The Hon. L.W.K. BIGNELL (Mawson—Minister for Tourism, Minister for Recreation and Sport) (14:35): I thank the member for his question. I have recently returned from a trip to Hong Kong, Guangzhou, Shanghai and Beijing where we had a number of meetings and forums, lunches and dinners with tourism operators and airlines.
We signed two MOUs while I was over there; one, which the Premier touched upon on Tuesday, was to give eight koalas to Ocean Park Zoo in Hong Kong, where they will build a $5 million South Australian exhibit. The other MOU was with UnionPay, which is China's credit card. They have 700 million individual cardholders, with 3.5 billion credit cards. At the moment, the only way Chinese visitors to Australia can use those credit cards is if hotel accommodation or a restaurant or a shop has an NAB terminal.
By the end of June, the Commonwealth Bank will be on board as well, but we really need to push Westpac and ANZ to allow merchants to be able to offer these facilities, because there is a Chinese proverb that says, 'Spend frugally at home but spend generously when you are away.' Chinese people want to come here and spend their money, but at the moment they are limited in how much they can spend.

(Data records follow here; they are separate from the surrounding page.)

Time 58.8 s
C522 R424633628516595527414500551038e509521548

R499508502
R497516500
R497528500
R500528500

They are allowed to bring the equivalent of $5,000 out of China to spend, but they are really limited and they want to spend big when they are here.

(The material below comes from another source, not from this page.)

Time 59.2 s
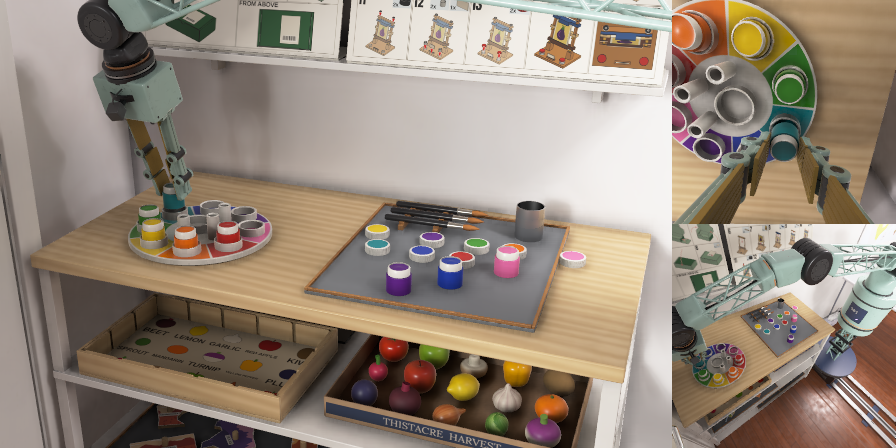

Places like Penfolds, for example, which is probably one of the best-known brand names from South Australia in China, and other wineries around South Australia cannot accept UnionPay. I will be writing to all the tourism operators to advise them that, if they are with NAB or the Commonwealth, by the end of June they should be advertising and putting the stickers up to promote the fact that UnionPay is available to Chinese tourists who are here.
Of course, we are trying to increase Chinese tourism numbers from 17,000 last year to 56,000 by 2020. That is a trebling of those figures; it is an increase in our economic activity from $110 million to $450 million. We are also trying to attract direct airline services from China, so we have spoken with China Eastern and China Southern, as well as to the existing airlines who have been so loyal to South Australia—Malaysia, Cathay and Singapore Airlines—so we had those discussions while we were over there.
I encourage anyone from either side of the chamber that, if you are going to China, we have some excellent contacts over there—and it is all about relationships. We would be happy to have representatives from Eyre Peninsula, from Clare, from the Barossa, from the Riverland, from the Limestone Coast, from the Murraylands—from all around South Australia. If you are heading over to China, please contact our office and we can set you up with some contacts to help grow those relationships because it is very important that, as China grows towards 100 million Chinese tourists leaving China each year to travel somewhere overseas, we get our fair share of that market.